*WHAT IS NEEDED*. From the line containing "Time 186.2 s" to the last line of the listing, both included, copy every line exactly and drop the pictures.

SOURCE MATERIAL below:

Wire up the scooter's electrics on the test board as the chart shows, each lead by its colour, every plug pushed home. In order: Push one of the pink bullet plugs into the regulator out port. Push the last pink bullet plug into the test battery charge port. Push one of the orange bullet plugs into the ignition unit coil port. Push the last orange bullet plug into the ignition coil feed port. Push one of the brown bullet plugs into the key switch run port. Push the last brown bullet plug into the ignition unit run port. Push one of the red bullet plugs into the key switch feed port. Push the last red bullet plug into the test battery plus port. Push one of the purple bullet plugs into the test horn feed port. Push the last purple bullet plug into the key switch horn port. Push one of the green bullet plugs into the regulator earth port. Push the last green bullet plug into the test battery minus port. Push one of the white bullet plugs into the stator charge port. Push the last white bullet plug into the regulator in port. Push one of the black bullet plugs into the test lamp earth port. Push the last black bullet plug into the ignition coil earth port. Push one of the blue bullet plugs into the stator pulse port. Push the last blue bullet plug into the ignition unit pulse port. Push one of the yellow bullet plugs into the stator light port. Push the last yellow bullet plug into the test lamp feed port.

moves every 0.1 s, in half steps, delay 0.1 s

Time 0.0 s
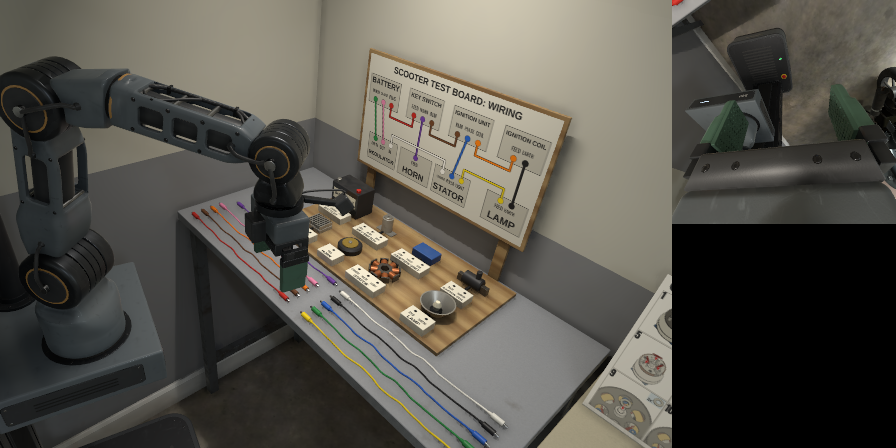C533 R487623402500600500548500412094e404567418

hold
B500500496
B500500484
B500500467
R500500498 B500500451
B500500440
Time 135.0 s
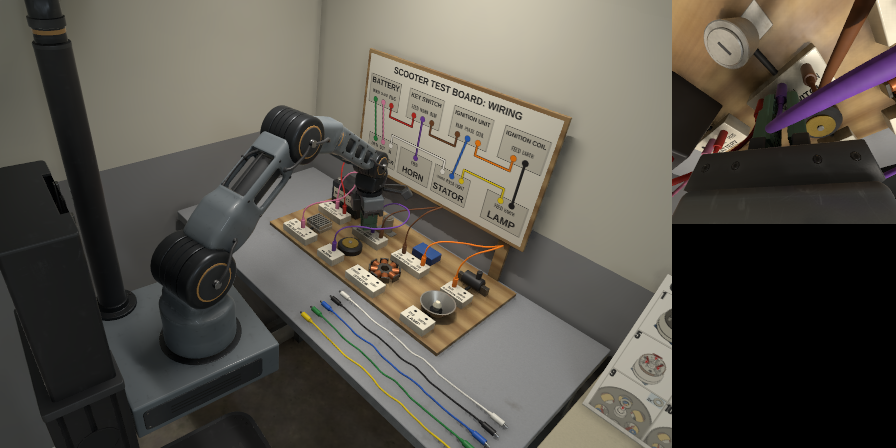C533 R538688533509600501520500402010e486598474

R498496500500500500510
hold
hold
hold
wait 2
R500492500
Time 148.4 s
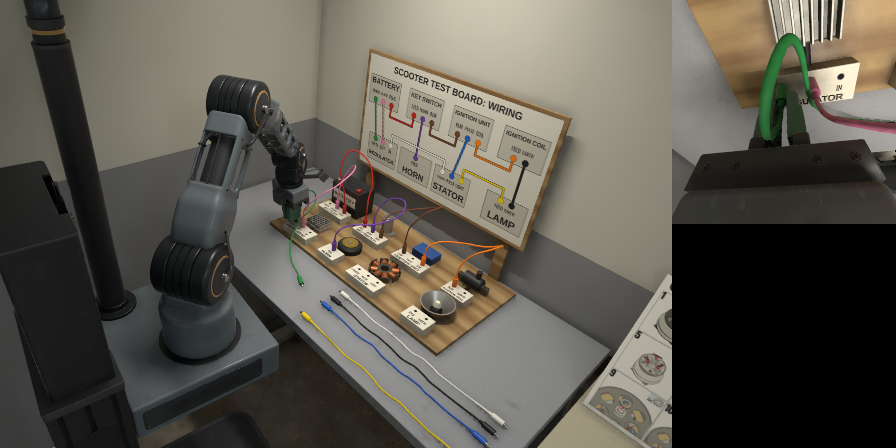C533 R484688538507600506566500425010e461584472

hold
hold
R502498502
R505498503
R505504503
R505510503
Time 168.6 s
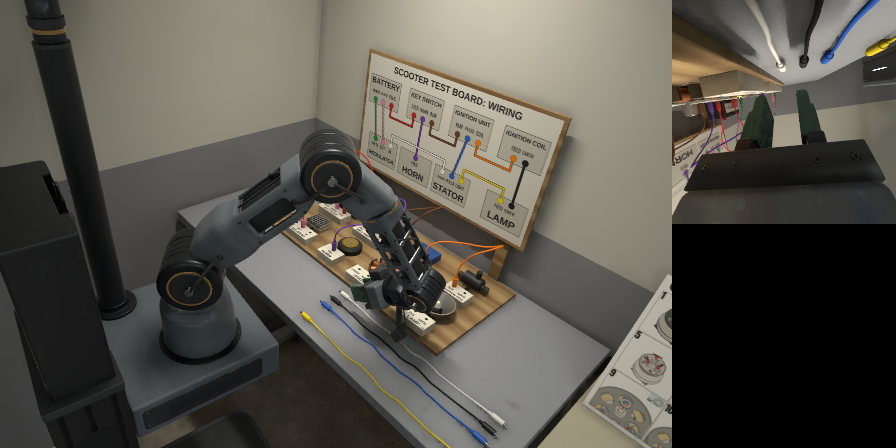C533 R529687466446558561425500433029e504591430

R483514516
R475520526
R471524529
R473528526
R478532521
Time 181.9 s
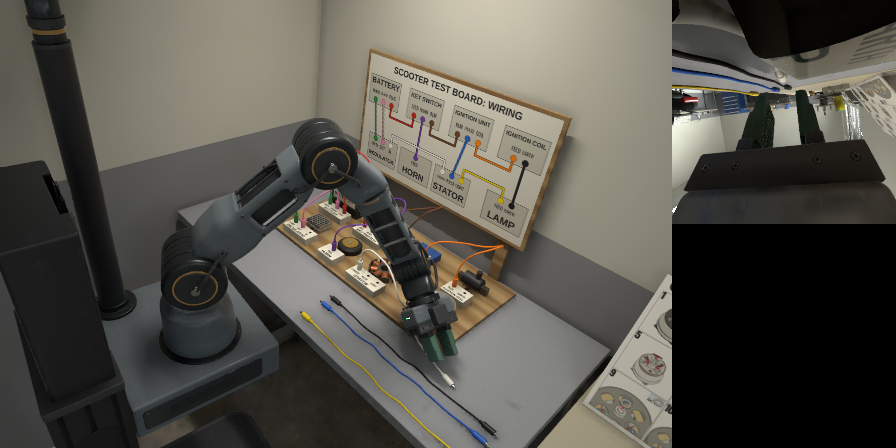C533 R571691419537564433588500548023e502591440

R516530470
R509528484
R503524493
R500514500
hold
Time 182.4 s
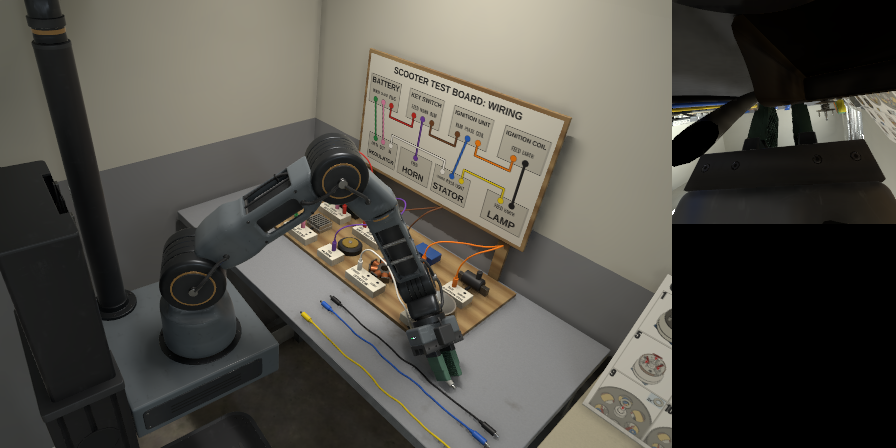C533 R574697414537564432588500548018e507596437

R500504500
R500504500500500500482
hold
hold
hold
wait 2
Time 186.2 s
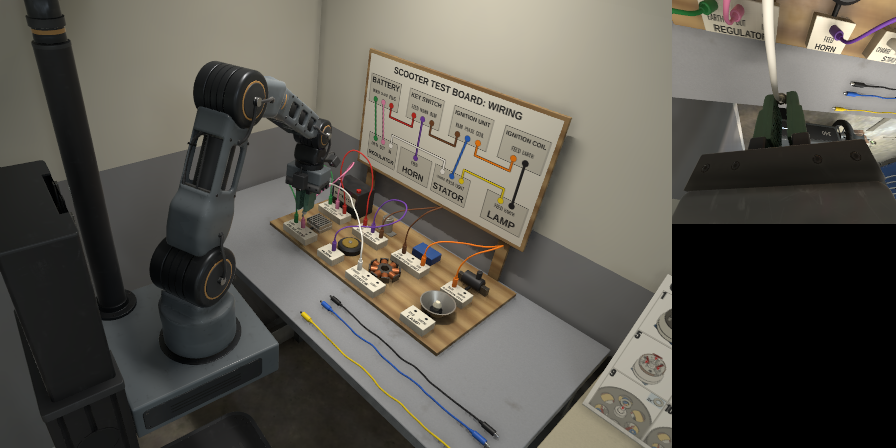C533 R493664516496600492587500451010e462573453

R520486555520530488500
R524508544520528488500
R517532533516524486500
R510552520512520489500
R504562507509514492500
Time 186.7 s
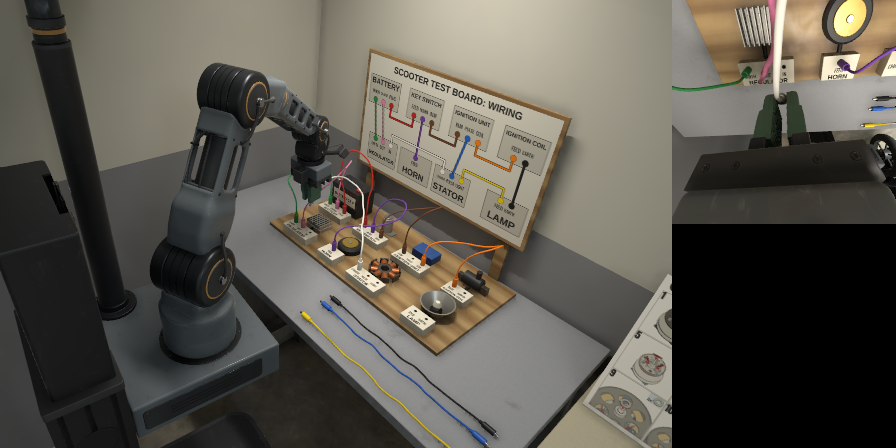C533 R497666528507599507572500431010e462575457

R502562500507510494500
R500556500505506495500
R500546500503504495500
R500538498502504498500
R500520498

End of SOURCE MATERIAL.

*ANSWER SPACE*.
Time 186.2 s
C533 R493664516496600492587500451010e462573453

R520486555520530488500
R524508544520528488500
R517532533516524486500
R510552520512520489500
R504562507509514492500
Time 186.7 s
C533 R497666528507599507572500431010e462575457

R502562500507510494500
R500556500505506495500
R500546500503504495500
R500538498502504498500
R500520498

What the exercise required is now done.